Литмир - Электронная Библиотека
A
A

  - Ну, почему? Если любого силача напоить до бесчувствия, или подмешать в вино сонное зелье, его задушит и ребёнок, - возразил Ламах, спеша выйти из эргастула на свежий воздух.

  - Это так, - согласился вышедший следом Олгасий, - но я присутствовал при допросе и по перепуганным глазам Горгия видел, что его клятвы - ложь! Жаль, что судьи не дозволили допросить Филусу с пристрастием - уж я бы заставил её рассказать, как всё было на самом деле! А так девчонке придётся умереть, а отцеубийца выйдет сухим из воды.

  - А что, суд уже был?

  - Да. Ещё пять дней назад её приговорили к смерти. Ждут только утверждения басилевса.

  - И что, ничего нельзя для неё сделать? - отведя глаза, спросил Ламах.

  - А зачем?

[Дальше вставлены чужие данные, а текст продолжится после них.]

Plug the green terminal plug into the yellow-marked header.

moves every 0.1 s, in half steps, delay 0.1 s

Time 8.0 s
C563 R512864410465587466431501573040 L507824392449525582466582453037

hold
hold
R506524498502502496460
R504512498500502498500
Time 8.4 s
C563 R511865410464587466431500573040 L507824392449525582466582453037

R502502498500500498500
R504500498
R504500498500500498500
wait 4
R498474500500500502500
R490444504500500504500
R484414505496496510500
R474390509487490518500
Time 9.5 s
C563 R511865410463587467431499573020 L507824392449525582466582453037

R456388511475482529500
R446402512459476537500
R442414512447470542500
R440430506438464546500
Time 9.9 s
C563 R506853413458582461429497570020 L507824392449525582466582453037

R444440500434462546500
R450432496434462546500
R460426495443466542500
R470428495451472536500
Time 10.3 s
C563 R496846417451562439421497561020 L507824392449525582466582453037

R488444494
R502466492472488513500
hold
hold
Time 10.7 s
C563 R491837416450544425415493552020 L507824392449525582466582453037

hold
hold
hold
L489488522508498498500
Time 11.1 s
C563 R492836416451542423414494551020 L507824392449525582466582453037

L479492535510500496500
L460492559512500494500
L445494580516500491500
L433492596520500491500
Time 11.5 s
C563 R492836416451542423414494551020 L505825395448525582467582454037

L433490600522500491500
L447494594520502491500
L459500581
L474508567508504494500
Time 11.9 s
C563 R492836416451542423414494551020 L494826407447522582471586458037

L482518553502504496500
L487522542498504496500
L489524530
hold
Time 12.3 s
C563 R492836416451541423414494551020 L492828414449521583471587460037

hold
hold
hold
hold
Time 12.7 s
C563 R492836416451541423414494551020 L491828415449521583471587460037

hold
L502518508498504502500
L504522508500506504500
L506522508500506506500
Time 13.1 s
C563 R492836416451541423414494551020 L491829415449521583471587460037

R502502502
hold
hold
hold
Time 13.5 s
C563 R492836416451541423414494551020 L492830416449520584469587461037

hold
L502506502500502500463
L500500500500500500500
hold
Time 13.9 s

Сама ли, вдвоём ли, а она всё же убила своего мужа, и смерть для неё - заслуженная кара. Единственное, что мы можем, это скрасить и усладить её последние дни на этом свете, чем и занимаются в меру сил наши гинекономы, - сказал Олгасий, пристально глядя в лицо бывшему соматофилаку, ещё не привычному к здешним порядкам. Ламах молча кивнул.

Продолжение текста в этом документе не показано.